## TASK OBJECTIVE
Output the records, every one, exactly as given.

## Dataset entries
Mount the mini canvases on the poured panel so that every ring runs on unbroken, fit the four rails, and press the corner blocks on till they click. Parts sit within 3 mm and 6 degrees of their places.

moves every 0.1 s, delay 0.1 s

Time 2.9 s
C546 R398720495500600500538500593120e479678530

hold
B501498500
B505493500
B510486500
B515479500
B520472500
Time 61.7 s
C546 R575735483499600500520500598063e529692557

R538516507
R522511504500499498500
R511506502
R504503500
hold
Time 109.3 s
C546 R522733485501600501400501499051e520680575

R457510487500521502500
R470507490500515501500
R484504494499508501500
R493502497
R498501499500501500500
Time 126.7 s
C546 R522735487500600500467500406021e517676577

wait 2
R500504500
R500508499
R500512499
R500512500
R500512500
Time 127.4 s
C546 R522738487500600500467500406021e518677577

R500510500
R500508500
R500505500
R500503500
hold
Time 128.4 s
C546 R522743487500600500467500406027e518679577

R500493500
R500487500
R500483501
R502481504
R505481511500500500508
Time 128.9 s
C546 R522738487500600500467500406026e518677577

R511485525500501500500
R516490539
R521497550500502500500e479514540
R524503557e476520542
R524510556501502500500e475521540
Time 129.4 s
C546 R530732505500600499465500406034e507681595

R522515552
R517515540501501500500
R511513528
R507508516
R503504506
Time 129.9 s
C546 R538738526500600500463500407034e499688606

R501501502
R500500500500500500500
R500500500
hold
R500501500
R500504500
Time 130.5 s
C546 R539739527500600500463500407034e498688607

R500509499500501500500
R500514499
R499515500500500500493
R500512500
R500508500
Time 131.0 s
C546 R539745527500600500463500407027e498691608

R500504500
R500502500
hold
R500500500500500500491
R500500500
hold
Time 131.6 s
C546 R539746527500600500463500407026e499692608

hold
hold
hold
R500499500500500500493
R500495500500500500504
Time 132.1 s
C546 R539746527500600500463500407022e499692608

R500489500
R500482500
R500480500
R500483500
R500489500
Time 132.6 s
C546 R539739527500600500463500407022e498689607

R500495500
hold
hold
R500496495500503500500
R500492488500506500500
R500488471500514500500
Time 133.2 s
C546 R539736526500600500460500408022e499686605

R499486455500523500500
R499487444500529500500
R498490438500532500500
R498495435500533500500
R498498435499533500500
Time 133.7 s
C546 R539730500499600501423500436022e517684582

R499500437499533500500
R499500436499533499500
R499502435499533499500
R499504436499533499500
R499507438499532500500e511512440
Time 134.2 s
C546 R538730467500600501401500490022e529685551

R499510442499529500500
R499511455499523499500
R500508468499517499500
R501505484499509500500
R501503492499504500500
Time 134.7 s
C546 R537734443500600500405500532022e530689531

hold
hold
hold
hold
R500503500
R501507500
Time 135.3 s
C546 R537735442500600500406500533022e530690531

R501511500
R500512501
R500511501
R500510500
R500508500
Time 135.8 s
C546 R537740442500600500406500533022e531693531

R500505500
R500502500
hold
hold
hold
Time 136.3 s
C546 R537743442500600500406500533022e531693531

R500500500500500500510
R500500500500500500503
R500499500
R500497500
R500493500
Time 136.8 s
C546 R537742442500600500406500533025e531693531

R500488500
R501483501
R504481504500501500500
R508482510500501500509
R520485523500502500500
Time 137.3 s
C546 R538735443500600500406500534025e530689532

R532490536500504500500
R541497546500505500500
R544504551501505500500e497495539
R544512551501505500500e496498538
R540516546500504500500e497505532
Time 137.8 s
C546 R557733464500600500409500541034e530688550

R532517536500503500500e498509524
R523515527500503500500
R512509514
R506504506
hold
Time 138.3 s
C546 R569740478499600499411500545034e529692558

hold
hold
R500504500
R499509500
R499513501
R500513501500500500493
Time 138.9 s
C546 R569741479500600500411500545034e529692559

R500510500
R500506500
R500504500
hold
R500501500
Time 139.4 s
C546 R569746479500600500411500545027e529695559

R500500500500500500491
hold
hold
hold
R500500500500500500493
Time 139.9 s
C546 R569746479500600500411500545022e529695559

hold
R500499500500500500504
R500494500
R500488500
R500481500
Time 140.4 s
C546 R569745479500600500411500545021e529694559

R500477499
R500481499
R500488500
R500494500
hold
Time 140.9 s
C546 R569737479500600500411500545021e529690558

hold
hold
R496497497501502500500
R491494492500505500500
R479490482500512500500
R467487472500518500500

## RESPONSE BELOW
Mount the mini canvases on the poured panel so that every ring runs on unbroken, fit the four rails, and press the corner blocks on till they click. Parts sit within 3 mm and 6 degrees of their places.

moves every 0.1 s, delay 0.1 s

Time 2.9 s
C546 R398720495500600500538500593120e479678530

hold
B501498500
B505493500
B510486500
B515479500
B520472500
Time 61.7 s
C546 R575735483499600500520500598063e529692557

R538516507
R522511504500499498500
R511506502
R504503500
hold
Time 109.3 s
C546 R522733485501600501400501499051e520680575

R457510487500521502500
R470507490500515501500
R484504494499508501500
R493502497
R498501499500501500500
Time 126.7 s
C546 R522735487500600500467500406021e517676577

wait 2
R500504500
R500508499
R500512499
R500512500
R500512500
Time 127.4 s
C546 R522738487500600500467500406021e518677577

R500510500
R500508500
R500505500
R500503500
hold
Time 128.4 s
C546 R522743487500600500467500406027e518679577

R500493500
R500487500
R500483501
R502481504
R505481511500500500508
Time 128.9 s
C546 R522738487500600500467500406026e518677577

R511485525500501500500
R516490539
R521497550500502500500e479514540
R524503557e476520542
R524510556501502500500e475521540
Time 129.4 s
C546 R530732505500600499465500406034e507681595

R522515552
R517515540501501500500
R511513528
R507508516
R503504506
Time 129.9 s
C546 R538738526500600500463500407034e499688606

R501501502
R500500500500500500500
R500500500
hold
R500501500
R500504500
Time 130.5 s
C546 R539739527500600500463500407034e498688607

R500509499500501500500
R500514499
R499515500500500500493
R500512500
R500508500
Time 131.0 s
C546 R539745527500600500463500407027e498691608

R500504500
R500502500
hold
R500500500500500500491
R500500500
hold
Time 131.6 s
C546 R539746527500600500463500407026e499692608

hold
hold
hold
R500499500500500500493
R500495500500500500504
Time 132.1 s
C546 R539746527500600500463500407022e499692608

R500489500
R500482500
R500480500
R500483500
R500489500
Time 132.6 s
C546 R539739527500600500463500407022e498689607

R500495500
hold
hold
R500496495500503500500
R500492488500506500500
R500488471500514500500
Time 133.2 s
C546 R539736526500600500460500408022e499686605

R499486455500523500500
R499487444500529500500
R498490438500532500500
R498495435500533500500
R498498435499533500500
Time 133.7 s
C546 R539730500499600501423500436022e517684582

R499500437499533500500
R499500436499533499500
R499502435499533499500
R499504436499533499500
R499507438499532500500e511512440
Time 134.2 s
C546 R538730467500600501401500490022e529685551

R499510442499529500500
R499511455499523499500
R500508468499517499500
R501505484499509500500
R501503492499504500500
Time 134.7 s
C546 R537734443500600500405500532022e530689531

hold
hold
hold
hold
R500503500
R501507500
Time 135.3 s
C546 R537735442500600500406500533022e530690531

R501511500
R500512501
R500511501
R500510500
R500508500
Time 135.8 s
C546 R537740442500600500406500533022e531693531

R500505500
R500502500
hold
hold
hold
Time 136.3 s
C546 R537743442500600500406500533022e531693531

R500500500500500500510
R500500500500500500503
R500499500
R500497500
R500493500
Time 136.8 s
C546 R537742442500600500406500533025e531693531

R500488500
R501483501
R504481504500501500500
R508482510500501500509
R520485523500502500500
Time 137.3 s
C546 R538735443500600500406500534025e530689532

R532490536500504500500
R541497546500505500500
R544504551501505500500e497495539
R544512551501505500500e496498538
R540516546500504500500e497505532
Time 137.8 s
C546 R557733464500600500409500541034e530688550

R532517536500503500500e498509524
R523515527500503500500
R512509514
R506504506
hold
Time 138.3 s
C546 R569740478499600499411500545034e529692558

hold
hold
R500504500
R499509500
R499513501
R500513501500500500493
Time 138.9 s
C546 R569741479500600500411500545034e529692559

R500510500
R500506500
R500504500
hold
R500501500
Time 139.4 s
C546 R569746479500600500411500545027e529695559

R500500500500500500491
hold
hold
hold
R500500500500500500493
Time 139.9 s
C546 R569746479500600500411500545022e529695559

hold
R500499500500500500504
R500494500
R500488500
R500481500
Time 140.4 s
C546 R569745479500600500411500545021e529694559

R500477499
R500481499
R500488500
R500494500
hold
Time 140.9 s
C546 R569737479500600500411500545021e529690558

hold
hold
R496497497501502500500
R491494492500505500500
R479490482500512500500
R467487472500518500500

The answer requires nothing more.